[jira] [Comment Edited] (SPARK-21436) Take advantage of known partioner for distinct on RDDs

["holdenk (JIRA)" <ji...@apache.org>]

    [ https://issues.apache.org/jira/browse/SPARK-21436?page=com.atlassian.jira.plugin.system.issuetabpanels:comment-tabpanel&focusedCommentId=16570517#comment-16570517 ] 

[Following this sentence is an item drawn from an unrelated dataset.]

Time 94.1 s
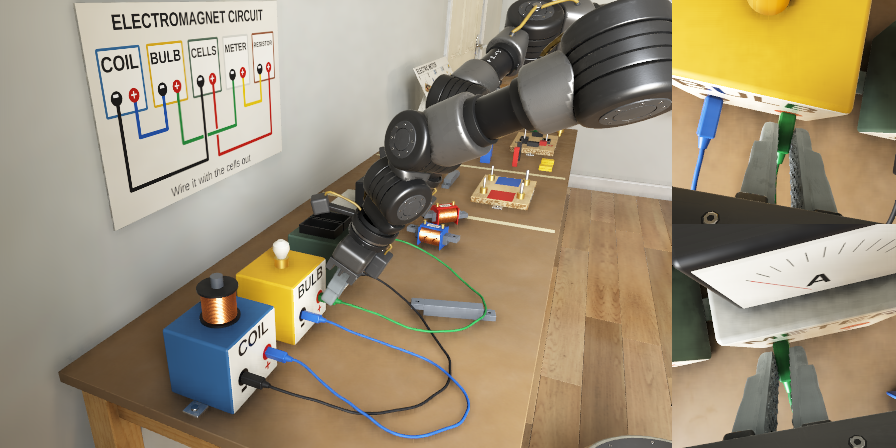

holdenk edited comment on SPARK-21436 at 8/6/18 5:19 PM:
---------------------------------------------------------

@[~podongfeng] 

So distinct triggers a `map` first (e.g. it is
{code:java}
map(x => (x, null)).reduceByKey((x, y) => x, numPartitions).map(_._1){code}
) and the `map` will throw away our partition information.

 

I did a quick test in the shell and you can see it causes a second shuffle if you run the same commands:

 
{code:java}
scala> sc.parallelize(1.to(100))
res0: org.apache.spark.rdd.RDD[Int] = ParallelCollectionRDD[0] at parallelize at <console>:25
scala> sc.parallelize(1.to(100)).count()
res1: Long = 100
scala> sc.parallelize(1.to(100))
res2: org.apache.spark.rdd.RDD[Int] = ParallelCollectionRDD[2] at parallelize at <console>:25
scala> res2.sort()
<console>:26: error: value sort is not a member of org.apache.spark.rdd.RDD[Int]
 res2.sort()
 ^
scala> res2.map(x => (x, x))
res4: org.apache.spark.rdd.RDD[(Int, Int)] = MapPartitionsRDD[3] at map at <console>:26
scala> res4.sortByKey()
res5: org.apache.spark.rdd.RDD[(Int, Int)] = ShuffledRDD[4] at sortByKey at <console>:26
scala> res5.cache()
res6: res5.type = ShuffledRDD[4] at sortByKey at <console>:26
scala> res6.count()
res7: Long = 100
scala> res6.distinct()
res8: org.apache.spark.rdd.RDD[(Int, Int)] = MapPartitionsRDD[7] at distinct at <console>:26
scala> res8.count()
res9: Long = 100
{code}
 


was (Author: holdenk):
@[~podongfeng] 

So distinct triggers a `map` first (e.g. it is `map(x => (x, null)).reduceByKey((x, y) => x, numPartitions).map(_._1)`) and the `map` will throw away our partition information.

 

I did a quick test in the shell and you can see it causes a second shuffle if you run the same commands:

 
{code:java}

scala> sc.parallelize(1.to(100))
res0: org.apache.spark.rdd.RDD[Int] = ParallelCollectionRDD[0] at parallelize at <console>:25
scala> sc.parallelize(1.to(100)).count()
res1: Long = 100
scala> sc.parallelize(1.to(100))
res2: org.apache.spark.rdd.RDD[Int] = ParallelCollectionRDD[2] at parallelize at <console>:25
scala> res2.sort()
<console>:26: error: value sort is not a member of org.apache.spark.rdd.RDD[Int]
 res2.sort()
 ^
scala> res2.map(x => (x, x))
res4: org.apache.spark.rdd.RDD[(Int, Int)] = MapPartitionsRDD[3] at map at <console>:26
scala> res4.sortByKey()
res5: org.apache.spark.rdd.RDD[(Int, Int)] = ShuffledRDD[4] at sortByKey at <console>:26
scala> res5.cache()
res6: res5.type = ShuffledRDD[4] at sortByKey at <console>:26
scala> res6.count()
res7: Long = 100
scala> res6.distinct()
res8: org.apache.spark.rdd.RDD[(Int, Int)] = MapPartitionsRDD[7] at distinct at <console>:26
scala> res8.count()
res9: Long = 100
{code}
 

> Take advantage of known partioner for distinct on RDDs
> ------------------------------------------------------
>
>                 Key: SPARK-21436
>                 URL: https://issues.apache.org/jira/browse/SPARK-21436
>             Project: Spark
>          Issue Type: Improvement
>          Components: Spark Core
>    Affects Versions: 2.3.0
>            Reporter: holdenk
>            Priority: Minor
>
> If we have a known partitioner we should be able to avoid the shuffle.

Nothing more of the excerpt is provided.